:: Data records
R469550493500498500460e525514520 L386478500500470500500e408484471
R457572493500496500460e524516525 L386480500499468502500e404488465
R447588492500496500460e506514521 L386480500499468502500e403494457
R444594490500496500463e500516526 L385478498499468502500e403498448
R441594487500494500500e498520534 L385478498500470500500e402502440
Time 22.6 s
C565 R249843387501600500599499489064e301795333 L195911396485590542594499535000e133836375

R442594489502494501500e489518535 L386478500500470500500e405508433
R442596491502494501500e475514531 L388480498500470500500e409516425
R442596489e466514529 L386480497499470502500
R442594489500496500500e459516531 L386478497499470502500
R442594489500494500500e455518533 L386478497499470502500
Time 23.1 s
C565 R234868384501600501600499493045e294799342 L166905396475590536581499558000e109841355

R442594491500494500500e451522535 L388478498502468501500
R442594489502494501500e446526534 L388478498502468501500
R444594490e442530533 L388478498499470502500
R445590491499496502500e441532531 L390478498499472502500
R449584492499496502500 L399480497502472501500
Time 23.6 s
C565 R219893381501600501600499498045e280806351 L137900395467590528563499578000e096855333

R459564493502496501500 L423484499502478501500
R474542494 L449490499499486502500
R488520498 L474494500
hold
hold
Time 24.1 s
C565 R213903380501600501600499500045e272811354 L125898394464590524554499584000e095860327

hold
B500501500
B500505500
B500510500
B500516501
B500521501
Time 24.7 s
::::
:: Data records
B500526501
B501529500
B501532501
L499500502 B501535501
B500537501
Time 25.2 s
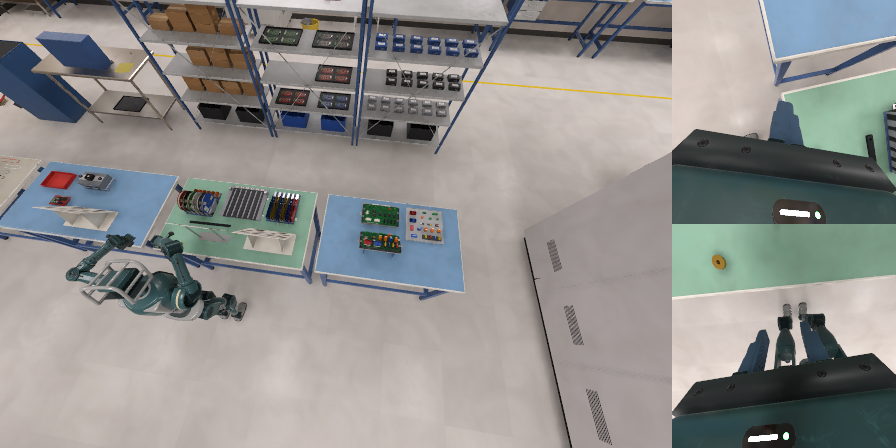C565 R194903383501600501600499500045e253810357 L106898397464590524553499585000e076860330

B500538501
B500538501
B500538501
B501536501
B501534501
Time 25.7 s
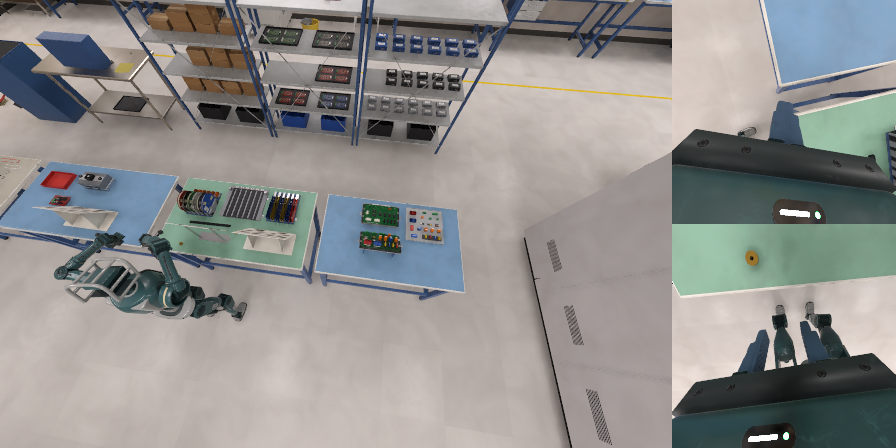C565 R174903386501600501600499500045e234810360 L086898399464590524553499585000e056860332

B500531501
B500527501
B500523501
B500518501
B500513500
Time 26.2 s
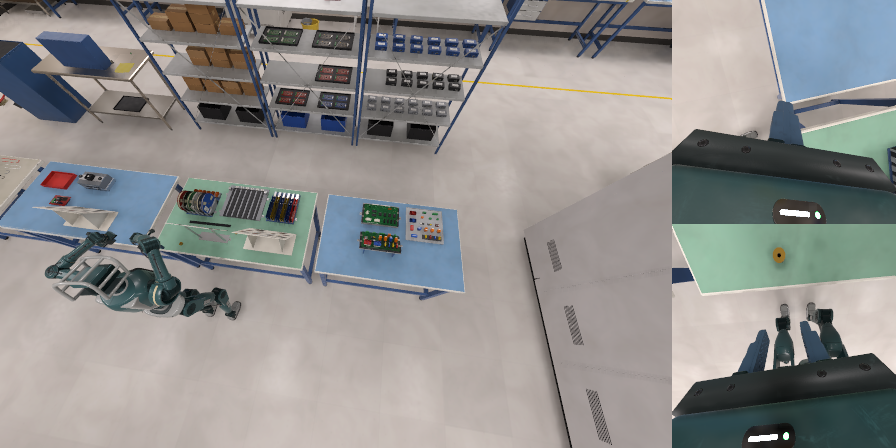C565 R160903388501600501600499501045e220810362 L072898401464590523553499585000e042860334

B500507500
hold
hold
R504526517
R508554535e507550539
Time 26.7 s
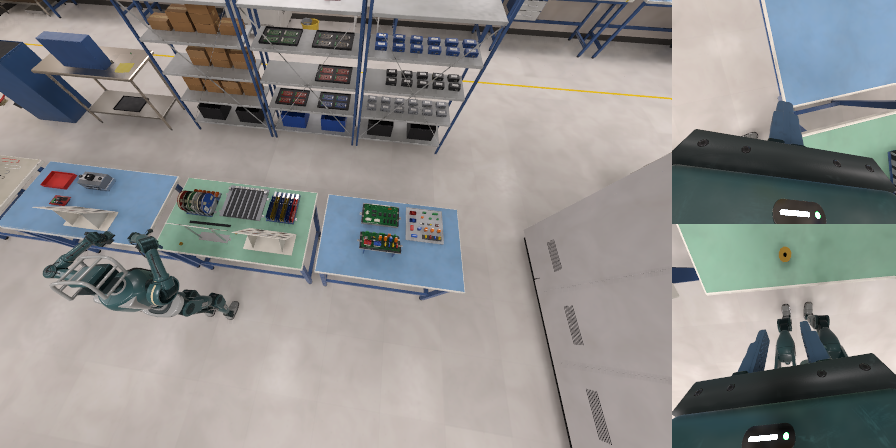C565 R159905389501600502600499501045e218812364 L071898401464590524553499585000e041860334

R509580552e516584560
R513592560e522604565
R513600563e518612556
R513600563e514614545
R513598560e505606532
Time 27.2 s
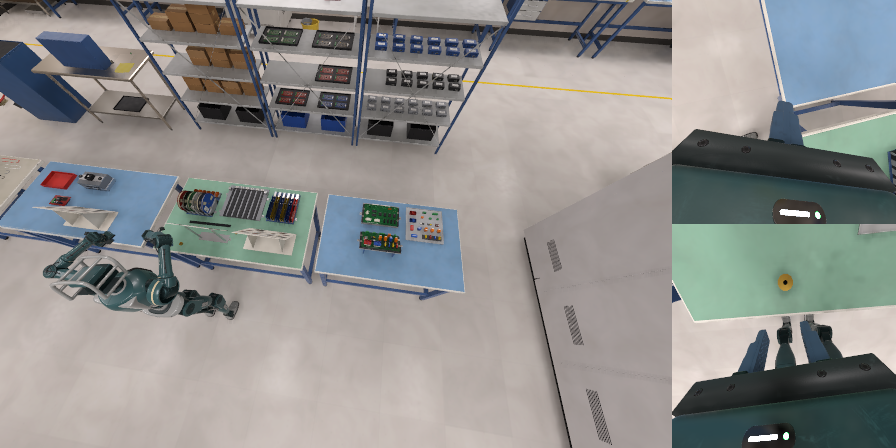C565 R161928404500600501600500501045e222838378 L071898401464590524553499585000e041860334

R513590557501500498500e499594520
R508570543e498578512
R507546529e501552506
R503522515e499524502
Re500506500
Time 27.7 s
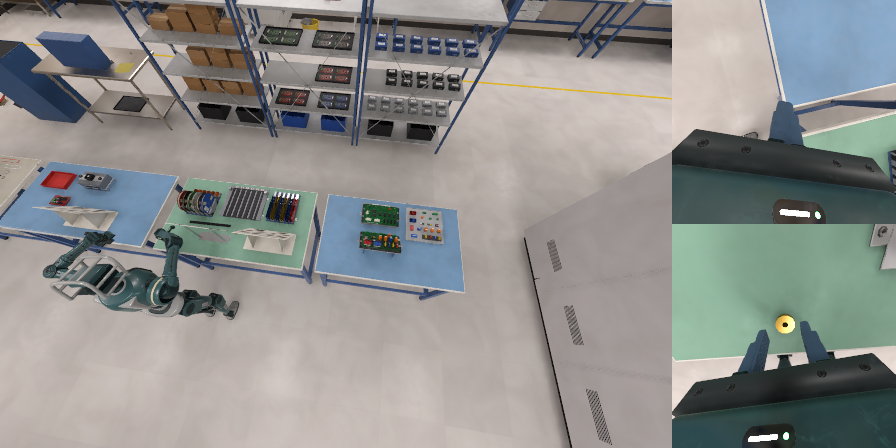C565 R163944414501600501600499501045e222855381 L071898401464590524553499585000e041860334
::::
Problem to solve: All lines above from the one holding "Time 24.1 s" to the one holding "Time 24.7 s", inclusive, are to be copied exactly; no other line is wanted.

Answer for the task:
Time 24.1 s
C565 R213903380501600501600499500045e272811354 L125898394464590524554499584000e095860327

hold
B500501500
B500505500
B500510500
B500516501
B500521501
Time 24.7 s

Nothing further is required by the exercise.